The evolution of object detection technology traces back to the 1990s, undergoing a major transformation from traditional methods to deep learning approaches. The success of AlexNet in the 2012 ImageNet [1] competition marked the dawn of the deep learning era. In 2014, the introduction of R-CNN [2] pioneered the two-stage detector approach, generating candidate regions through selective search before employing CNNs for feature extraction and classification. The subsequent Fast R-CNN [3] further optimized this workflow. Early detection relied primarily on manually designed feature extraction methods. In recent years, lightweight models like YOLO and DETR-related variants have become prevalent for UAV aerial detection tasks. In 2016, Redmon et al. [4] introduced YOLO (You Only Look Once), pioneering a new paradigm of single-stage detection by transforming the task into a regression problem, significantly boosting detection speed. In 2017, the Transformer [5] architecture achieved breakthroughs in natural language processing and was subsequently adopted in computer vision. In 2020, Facebook's Detection Transformer (DETR) [6] successfully applied the Transformer architecture to object detection for the first time. Utilizing an encoder-decoder structure and ensemble prediction, it achieved true end-to-end detection, eliminating post-processing steps like non-maximum suppression (NMS) required by traditional methods. However, DETR suffers from slow training convergence and poor detection performance for small objects.
Subsequent research proposed various improvements to address these shortcomings. Microsoft's Deformable DETR[7] reduced computational complexity through a deformable attention mechanism and enhanced small object detection capabilities, though its computational cost remained higher than traditional CNN methods.
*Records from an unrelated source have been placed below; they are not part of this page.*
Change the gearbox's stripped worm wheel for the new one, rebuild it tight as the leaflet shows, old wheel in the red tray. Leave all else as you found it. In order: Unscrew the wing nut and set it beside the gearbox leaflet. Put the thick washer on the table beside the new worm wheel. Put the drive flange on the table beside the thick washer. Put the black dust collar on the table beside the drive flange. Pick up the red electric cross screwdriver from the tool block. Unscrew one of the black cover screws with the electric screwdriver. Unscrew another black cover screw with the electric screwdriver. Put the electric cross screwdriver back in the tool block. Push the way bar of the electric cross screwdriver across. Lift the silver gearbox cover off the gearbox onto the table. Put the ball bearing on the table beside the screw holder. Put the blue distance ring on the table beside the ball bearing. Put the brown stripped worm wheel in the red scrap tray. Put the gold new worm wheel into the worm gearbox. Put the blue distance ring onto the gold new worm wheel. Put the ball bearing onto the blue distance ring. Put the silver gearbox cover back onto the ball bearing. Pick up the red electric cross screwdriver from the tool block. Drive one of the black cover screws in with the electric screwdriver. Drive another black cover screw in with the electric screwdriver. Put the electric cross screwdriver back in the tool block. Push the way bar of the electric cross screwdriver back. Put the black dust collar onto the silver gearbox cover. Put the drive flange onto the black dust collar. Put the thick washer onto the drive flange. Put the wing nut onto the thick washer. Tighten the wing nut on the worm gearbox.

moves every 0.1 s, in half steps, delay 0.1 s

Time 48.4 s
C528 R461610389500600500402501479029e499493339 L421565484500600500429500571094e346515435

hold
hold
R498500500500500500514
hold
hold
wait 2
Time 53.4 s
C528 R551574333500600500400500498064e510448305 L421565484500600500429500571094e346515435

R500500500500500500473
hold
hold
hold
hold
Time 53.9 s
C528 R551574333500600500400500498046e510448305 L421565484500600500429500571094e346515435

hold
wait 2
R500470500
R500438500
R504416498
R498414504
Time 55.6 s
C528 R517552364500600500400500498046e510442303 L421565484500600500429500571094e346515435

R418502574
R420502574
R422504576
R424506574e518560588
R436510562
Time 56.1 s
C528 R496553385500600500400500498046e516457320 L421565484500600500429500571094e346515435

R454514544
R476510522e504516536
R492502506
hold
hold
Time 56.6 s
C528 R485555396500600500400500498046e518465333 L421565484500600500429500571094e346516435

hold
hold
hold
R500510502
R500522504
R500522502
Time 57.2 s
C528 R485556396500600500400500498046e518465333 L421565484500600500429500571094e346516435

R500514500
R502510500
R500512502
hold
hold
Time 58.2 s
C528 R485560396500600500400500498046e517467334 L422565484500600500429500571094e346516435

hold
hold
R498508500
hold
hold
ByteDance's DN-DETR (Denoising DETR) [8] introduced denoising training to accelerate model convergence, but it proved sensitive to noise and relied on high-quality annotated data. Liu et al.'s DAB-DETR (Dynamic Anchor Boxes DETR) [9] employs dynamic anchor boxes to improve detection accuracy, yet its memory consumption exceeds that of traditional CNN detectors, and detection performance is significantly influenced by anchor box initialization. In 2023, Baidu's RT-DETR (Real-Time DETR) [10] achieved significant inference efficiency gains through hybrid encoder design and velocity optimization, while preserving the end-to-end advantages of the DETR series. This made it the first DETR variant capable of meeting real-time detection demands. RT-DETR employs a reparameterization design and efficient feature fusion strategy, achieving an optimal balance between accuracy and speed across multiple benchmarks. However, improvements remain possible in feature extraction efficiency and small object detection.
Given RT-DETR's outstanding performance in object detection and to accommodate limited computational resources on edge devices, this paper proposes a more practical improved model based on the lightweight RT-DETR-r18 baseline. This model addresses the challenges of detecting small, multi-scale objects in complex backgrounds and dense object scenarios within drone imagery. The main contributions of this paper include:
The Spatial-Channel Synergistic Attention (SCSA) module was introduced, replacing the original BasicBlock in PResNet with the more efficient BasicSCSABlock. By synergistically leveraging both channel and spatial semantic information, this module enhances discriminative feature representation while reducing redundant computations, significantly decreasing model parameters and improving detection accuracy.
Introducing the CARAFE content-aware upsampling operator to replace the original upsampling method enables adaptive feature reorganization and reconstruction based on input characteristics. This effectively preserves high-frequency details, enhances small-object representation capabilities, and further improves overall model performance;
Proposes a Multi-Field-of-View Fusion Module (MFRC3) that reconstructs the RepC3 architecture by embedding a Bidirectional Feature Aggregation Mechanism (BFAM). This module integrates multi-scale contextual information and enhances boundary feature extraction, mitigating background interference while reducing feature loss. Consequently, it significantly improves detection robustness and accuracy in complex scenes.
RT-DETR combines the strengths of CNN and Transformer models, making it a highly practical real-time detector. The overall architecture of this algorithm is shown in Figure 1.

RT-DETR structure diagram
The core architecture of RT-DETR consists of three key modules: the backbone network, the encoder, and the decoder with query selection. The backbone network is responsible for extracting multi-scale features and outputs three feature maps for subsequent processing. The encoder adopts an innovative dual-module design, first utilizing self-attention mechanisms to focus on high-level feature interactions and avoid redundant calculations of low-level features, and finally employing a lightweight CNN to achieve cross-scale feature fusion. The decoder employs an uncertainty minimization strategy to optimize query selection, jointly evaluating classification and localization confidence to screen high-quality initial queries, thereby effectively enhancing detection performance.
For the task of object detection in drone imagery, we propose an improved detection algorithm based on RT-DETR, specifically optimized for this scenario‥ Specifically, we introduce the novel BasicSCSABlock module, which incorporates a Spatial-Channel Attention (SCSA) mechanism within the Basicblock module of the PResNet backbone. This enhances feature representation capabilities while accelerating inference speed. Second, the Hybrid Encoder employs the Content-Aware ReAssembly of Features (CARAFE) upsampling method to preserve more small object details, thereby improving detection accuracy for small targets. Finally, the feature fusion module within the Feature Pyramid Network is enhanced to create the MFRC3 module based on a boundary attention mechanism, optimizing the multi-scale feature fusion process.The overall framework of the improved algorithm is shown in Figure 2.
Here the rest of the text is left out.